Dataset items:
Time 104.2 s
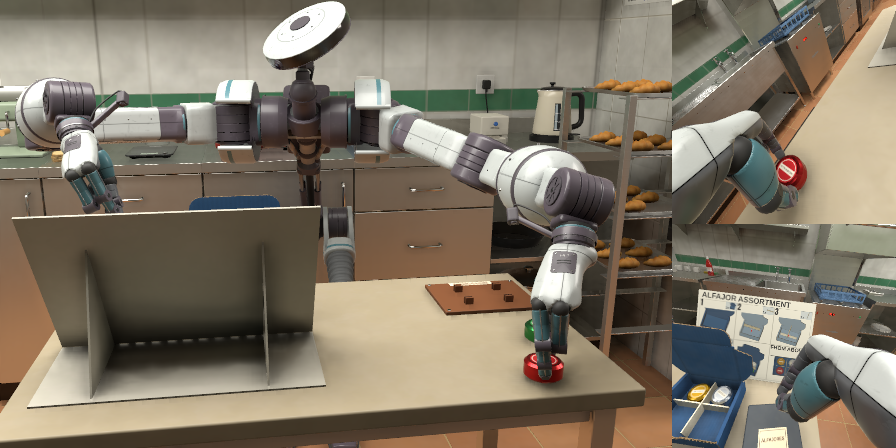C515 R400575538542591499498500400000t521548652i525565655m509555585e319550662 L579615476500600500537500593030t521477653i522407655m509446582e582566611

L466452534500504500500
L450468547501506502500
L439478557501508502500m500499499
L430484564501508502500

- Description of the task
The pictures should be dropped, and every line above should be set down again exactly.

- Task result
Time 104.2 s
C515 R400575538542591499498500400000t521548652i525565655m509555585e319550662 L579615476500600500537500593030t521477653i522407655m509446582e582566611

L466452534500504500500
L450468547501506502500
L439478557501508502500m500499499
L430484564501508502500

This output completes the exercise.